AS IF PEERING
around a corner, the Freak tilts his head slightly to the left as he begins his
explosive, homemade pitching delivery. What lurks around that corner is either
greatness or danger, which makes tiny Tim Lincecum, all 172 pounds of him, the
most fascinating pitcher in baseball. Not since Mark (the Bird) Fidrych spoke
to baseballs, manicured mounds and baffled hitters more than 30 years ago has a
pitcher been this consistent and this captivating from the start of his career.

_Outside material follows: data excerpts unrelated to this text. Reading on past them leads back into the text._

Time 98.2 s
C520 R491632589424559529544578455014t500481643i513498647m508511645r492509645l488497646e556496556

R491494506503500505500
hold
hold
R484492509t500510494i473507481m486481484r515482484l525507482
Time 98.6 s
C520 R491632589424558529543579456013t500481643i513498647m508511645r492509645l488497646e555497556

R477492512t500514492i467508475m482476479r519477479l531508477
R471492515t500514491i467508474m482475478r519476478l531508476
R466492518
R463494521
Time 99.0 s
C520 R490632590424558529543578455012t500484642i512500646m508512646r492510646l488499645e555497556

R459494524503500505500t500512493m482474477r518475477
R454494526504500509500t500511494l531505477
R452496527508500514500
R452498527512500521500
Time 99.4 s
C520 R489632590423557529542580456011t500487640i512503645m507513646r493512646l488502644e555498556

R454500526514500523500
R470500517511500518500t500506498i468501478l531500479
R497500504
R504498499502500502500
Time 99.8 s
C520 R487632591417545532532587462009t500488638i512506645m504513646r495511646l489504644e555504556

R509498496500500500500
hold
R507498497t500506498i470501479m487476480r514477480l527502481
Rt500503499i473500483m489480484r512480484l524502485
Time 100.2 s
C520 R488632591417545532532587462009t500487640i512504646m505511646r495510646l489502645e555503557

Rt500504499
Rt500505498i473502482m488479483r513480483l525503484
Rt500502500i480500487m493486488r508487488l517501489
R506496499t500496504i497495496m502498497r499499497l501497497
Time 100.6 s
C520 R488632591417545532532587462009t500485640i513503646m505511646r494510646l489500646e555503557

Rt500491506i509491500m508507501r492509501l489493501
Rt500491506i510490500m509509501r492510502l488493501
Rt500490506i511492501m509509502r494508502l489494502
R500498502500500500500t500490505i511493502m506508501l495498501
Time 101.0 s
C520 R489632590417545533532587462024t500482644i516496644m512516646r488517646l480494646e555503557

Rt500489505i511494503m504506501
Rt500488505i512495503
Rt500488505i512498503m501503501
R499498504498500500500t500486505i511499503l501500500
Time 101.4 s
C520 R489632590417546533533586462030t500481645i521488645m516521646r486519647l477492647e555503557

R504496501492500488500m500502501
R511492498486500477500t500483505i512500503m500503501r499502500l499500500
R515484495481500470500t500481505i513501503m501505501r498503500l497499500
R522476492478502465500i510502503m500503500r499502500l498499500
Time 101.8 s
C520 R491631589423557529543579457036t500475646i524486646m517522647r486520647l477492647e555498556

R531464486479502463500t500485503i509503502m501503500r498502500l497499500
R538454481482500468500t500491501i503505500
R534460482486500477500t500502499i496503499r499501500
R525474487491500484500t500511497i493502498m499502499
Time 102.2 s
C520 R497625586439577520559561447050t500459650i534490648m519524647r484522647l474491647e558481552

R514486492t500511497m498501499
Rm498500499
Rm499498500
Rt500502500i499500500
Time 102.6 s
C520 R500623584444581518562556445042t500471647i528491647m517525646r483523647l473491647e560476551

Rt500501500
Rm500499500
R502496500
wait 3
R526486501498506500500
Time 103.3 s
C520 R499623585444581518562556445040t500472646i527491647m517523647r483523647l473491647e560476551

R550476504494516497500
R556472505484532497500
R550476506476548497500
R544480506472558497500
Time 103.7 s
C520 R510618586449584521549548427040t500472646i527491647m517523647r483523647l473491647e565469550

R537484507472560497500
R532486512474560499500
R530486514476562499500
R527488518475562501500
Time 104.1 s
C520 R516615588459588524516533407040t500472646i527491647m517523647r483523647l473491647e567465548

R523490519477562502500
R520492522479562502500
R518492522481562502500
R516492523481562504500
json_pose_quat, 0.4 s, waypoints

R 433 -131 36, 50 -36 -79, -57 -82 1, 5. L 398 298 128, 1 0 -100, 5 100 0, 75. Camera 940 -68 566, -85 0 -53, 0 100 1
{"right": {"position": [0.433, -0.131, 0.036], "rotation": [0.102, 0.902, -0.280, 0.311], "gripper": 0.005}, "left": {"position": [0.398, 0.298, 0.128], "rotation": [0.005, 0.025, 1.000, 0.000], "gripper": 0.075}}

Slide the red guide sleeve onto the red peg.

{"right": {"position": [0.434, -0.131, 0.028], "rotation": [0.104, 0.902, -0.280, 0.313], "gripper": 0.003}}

Lincecum does not throw a baseball as much as he launches it, 98-mph rockets
somehow expelled, with finely tuned kinetic energy, from a batboy's body. He
scares hitters and scouts alike.
"There aren't
too many comparables at his size, especially as starting pitchers," says
Cleveland Indians general manager Mark Shapiro, whose team in 2005 drafted but
did not sign Lincecum, still available at pick No. 1,261. A stumped Indians
scouting department could not agree whether the undersized righthander was an
ace, a closer, a setup man or a horrific medical disaster waiting to happen.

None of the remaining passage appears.